RE: Slow Query Plan Generation

Posted by "Rosbrook, Andrew J" <an...@jpmchase.com.INVALID>.
Thanks Kazuaki, this has fixed the problem :)


From: Kazuaki Ishizaki [mailto:ISHIZAKI@jp.ibm.com]
Sent: 24 August 2018 18:12
To: Rosbrook, Andrew J <an...@jpmchase.com.INVALID>
Cc: user@spark.apache.org
Subject: Re: Slow Query Plan Generation

Hi
Does setting false to this property "spark.sql.constraintPropagation.enabled" alleviate this issue?

Regards,
Kazuaki Ishizaki



From:        "Rosbrook, Andrew J" <an...@jpmchase.com>.INVALID>
To:        "user@spark.apache.org<ma...@spark.apache.org>" <us...@spark.apache.org>>
Date:        2018/08/24 19:38
Subject:        Slow Query Plan Generation
________________________________



Hello,

We have a pyspark job which takes around 15 minutes to execute, we are observing that 7-8 minutes of this time is spent inside the driver program generating a query plan.

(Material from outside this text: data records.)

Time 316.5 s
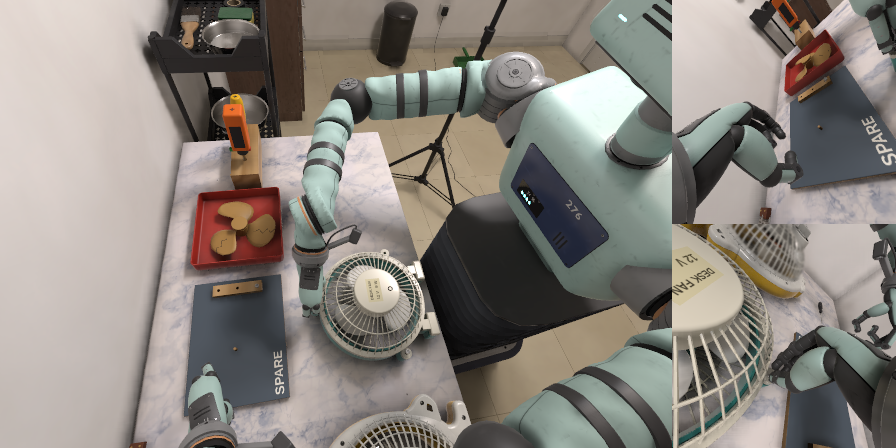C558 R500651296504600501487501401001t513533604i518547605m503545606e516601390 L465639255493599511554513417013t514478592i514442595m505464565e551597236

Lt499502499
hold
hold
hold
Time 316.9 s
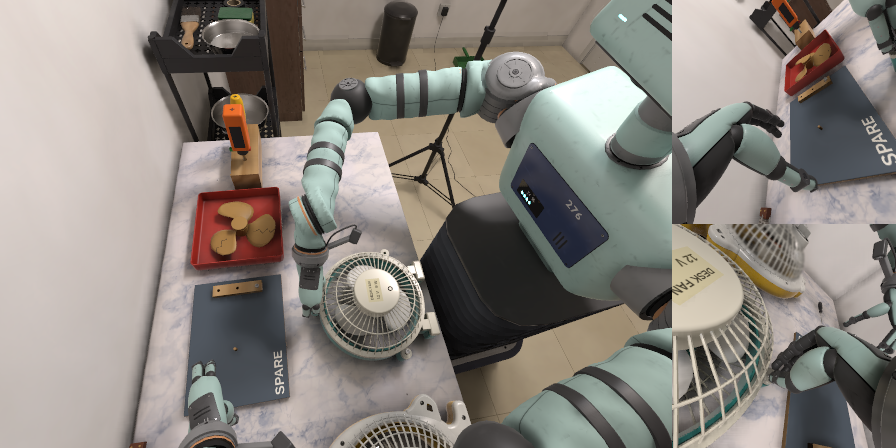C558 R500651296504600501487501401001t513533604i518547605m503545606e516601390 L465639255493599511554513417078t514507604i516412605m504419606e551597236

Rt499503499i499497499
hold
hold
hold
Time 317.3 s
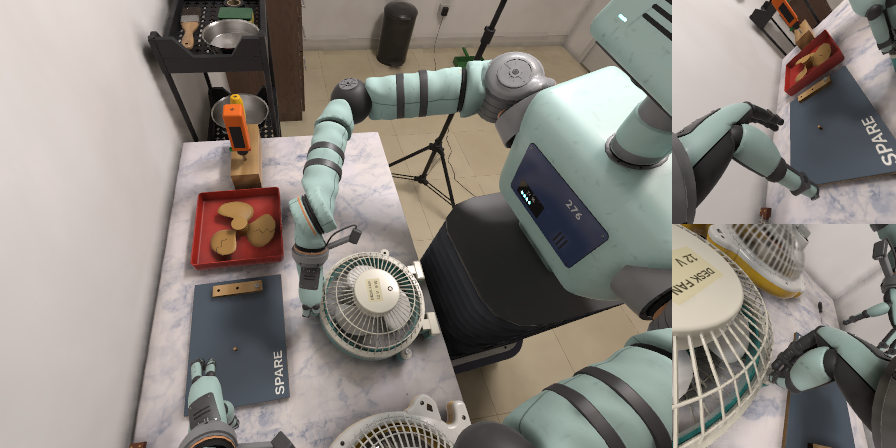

The delay can be seen in the history server;

[cid:image001.jpg@01D43ECC.CD5AD6C0]

And the driver log file;

[cid:image002.png@01D43ECC.CD5AD6C0]


I executed jstack a few times and observed "Thread-3" busy generating a query plan. Below is the thread dump from one observation.

The job uses DataFrames and involves groupBy's and pyspark udfs executed over windows.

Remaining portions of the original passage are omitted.